Et voilà déjà un mois que nous avons quitté la maison. Nous avons vu, visité, appris tellement de choses, que le temps n’a plus la même valeur.
Un fort vent, nous a bercés avec acharnement toute la nuit, et il est bien décidé à continuer de s’exprimer avec vigueur.
Nous continuons notre route au plus près de la côte, traversons des paysages montagneux plus arides, où les troupeaux de montons folâtrent tranquillement, au gré de leur envie, faisant fi des voitures.
Petite frustration du jour : j’aperçois une cigogne noire (si,si, ça existe !!), le temps d’attraper l’appareil photo…..elle s’envole !!

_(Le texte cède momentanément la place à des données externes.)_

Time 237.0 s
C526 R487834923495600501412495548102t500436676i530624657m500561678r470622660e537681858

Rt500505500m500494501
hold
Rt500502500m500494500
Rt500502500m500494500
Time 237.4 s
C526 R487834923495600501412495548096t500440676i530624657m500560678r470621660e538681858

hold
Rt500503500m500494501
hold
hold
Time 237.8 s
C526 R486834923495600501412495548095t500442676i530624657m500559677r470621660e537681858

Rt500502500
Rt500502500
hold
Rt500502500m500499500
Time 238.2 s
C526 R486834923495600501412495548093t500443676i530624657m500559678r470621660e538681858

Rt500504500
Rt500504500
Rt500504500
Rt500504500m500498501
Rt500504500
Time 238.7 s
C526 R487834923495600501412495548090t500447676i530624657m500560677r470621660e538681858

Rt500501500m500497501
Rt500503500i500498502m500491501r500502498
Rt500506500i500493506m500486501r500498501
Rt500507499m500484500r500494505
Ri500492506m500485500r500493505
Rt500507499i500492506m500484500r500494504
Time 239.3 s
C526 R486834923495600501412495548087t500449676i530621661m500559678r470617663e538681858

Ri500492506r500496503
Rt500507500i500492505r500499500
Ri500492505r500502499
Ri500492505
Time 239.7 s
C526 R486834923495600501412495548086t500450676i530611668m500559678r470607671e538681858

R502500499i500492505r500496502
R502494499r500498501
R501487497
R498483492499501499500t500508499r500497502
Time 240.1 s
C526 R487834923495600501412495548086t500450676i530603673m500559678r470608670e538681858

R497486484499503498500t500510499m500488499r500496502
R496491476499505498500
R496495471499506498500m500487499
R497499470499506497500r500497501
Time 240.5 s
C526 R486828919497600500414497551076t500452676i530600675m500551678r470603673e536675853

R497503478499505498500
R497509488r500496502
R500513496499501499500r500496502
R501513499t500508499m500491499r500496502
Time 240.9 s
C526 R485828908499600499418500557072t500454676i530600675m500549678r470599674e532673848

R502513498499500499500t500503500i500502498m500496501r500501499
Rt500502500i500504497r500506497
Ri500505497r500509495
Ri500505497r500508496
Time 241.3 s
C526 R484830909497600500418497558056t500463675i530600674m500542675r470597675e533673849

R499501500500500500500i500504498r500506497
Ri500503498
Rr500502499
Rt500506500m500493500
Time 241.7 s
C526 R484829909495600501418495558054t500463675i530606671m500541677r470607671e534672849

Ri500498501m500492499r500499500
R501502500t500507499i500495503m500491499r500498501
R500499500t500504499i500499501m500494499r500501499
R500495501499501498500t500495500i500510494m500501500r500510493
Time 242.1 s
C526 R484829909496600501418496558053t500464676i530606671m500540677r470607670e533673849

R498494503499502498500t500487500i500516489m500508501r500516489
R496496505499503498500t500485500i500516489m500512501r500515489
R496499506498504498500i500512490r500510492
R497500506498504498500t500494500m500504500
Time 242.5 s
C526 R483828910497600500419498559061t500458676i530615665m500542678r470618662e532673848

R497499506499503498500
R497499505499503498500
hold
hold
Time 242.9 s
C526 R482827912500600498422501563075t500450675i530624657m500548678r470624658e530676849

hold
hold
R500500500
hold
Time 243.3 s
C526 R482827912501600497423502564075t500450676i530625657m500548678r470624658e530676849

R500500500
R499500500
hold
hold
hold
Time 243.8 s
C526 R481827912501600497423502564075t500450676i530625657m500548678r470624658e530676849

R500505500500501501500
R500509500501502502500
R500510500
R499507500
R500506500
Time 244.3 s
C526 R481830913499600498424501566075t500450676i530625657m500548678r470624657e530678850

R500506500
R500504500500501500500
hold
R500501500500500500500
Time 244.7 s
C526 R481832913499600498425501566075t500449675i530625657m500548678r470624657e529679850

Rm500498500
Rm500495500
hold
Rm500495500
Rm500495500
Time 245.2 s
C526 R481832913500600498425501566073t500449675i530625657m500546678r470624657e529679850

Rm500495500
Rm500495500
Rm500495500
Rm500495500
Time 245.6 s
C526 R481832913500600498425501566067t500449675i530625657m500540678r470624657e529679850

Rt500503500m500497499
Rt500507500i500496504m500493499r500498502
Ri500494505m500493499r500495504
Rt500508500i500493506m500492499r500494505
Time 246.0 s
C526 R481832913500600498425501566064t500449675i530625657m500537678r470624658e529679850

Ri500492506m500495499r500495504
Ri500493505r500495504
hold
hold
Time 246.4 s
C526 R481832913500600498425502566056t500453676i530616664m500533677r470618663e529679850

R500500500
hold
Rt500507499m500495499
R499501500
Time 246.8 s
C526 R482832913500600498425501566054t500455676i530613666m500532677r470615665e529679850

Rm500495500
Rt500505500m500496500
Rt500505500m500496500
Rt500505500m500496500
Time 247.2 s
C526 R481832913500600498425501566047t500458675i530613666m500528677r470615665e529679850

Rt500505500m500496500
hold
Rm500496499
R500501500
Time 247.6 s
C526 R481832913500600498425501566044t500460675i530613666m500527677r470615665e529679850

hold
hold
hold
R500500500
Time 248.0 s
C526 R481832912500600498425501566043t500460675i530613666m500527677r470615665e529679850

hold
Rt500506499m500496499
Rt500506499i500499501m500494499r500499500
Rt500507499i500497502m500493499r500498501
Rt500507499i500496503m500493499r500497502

Au loin, nous apercevons sur un pic rocheux, se découpant dans le ciel, les ruines de la ville d’Assos, que nous n’avions pas prévu de visiter, mais qui nous attirent quand même. Nous nous garons au pied de ce joli petit village aux maisons en granit, et montons au site antique, par la rue principale pavée de pierres arrondies et irrégulières.
Passés le guichet, nous montons instinctivement vers le temple d’Athéna (4ième siècle avant JC) et ses fines colonnes doriques, d’où l’on a un point de vue panoramique exceptionnel sur la mer, les montagnes et l’île de Lesbos en face. Dommage, les jolis bas reliefs qui ornaient le temple sont dispersés dans différents musées à travers le monde !! Et quel vent !! difficile de tenir debout.
Pour continuer la visite, il va falloir descendre un sacré coup pendant un kilomètre au milieu d’une nature qui a visiblement brulé. Nous y découvrons le théâtre en voie de restauration, l’agora dont on ne voit plus grand-chose, le xénodion ou « guesthouse » de l’époque, et surtout l’impressionnant mur d’enceinte, et enfin la route d’accès à la ville, qui servait de nécropole où s’alignent les sarcophages.
Après être bien descendus, il va falloir remonter au guichet, pour redescendre à la voiture. Finalement, nous aurons fait une visite culturelle et sportive !
Un tour au petit port en contrebas, auquel on accède par une route sacrément pentue. Coincé entre la falaise et la mer, avec ses bateaux de pêche colorés, il est vraiment charmant, mais a quand même perdu un peu de son authenticité, car chaque maison est devenue un restaurant, ou un hôtel.
Allez, c’est reparti pour la recherche d’un spot. Nous n’arrivons pas à trouver. De guerre lasse, nous finissons dans un camping. Et la grosse boulette de la journée…..je m’aperçois que j’ai perdu ma clé de la Bach’Mobile !!!! Et la question qui tue…. mais tu l’as perdue où ??? Comment dire….ça gâche un peu la soirée.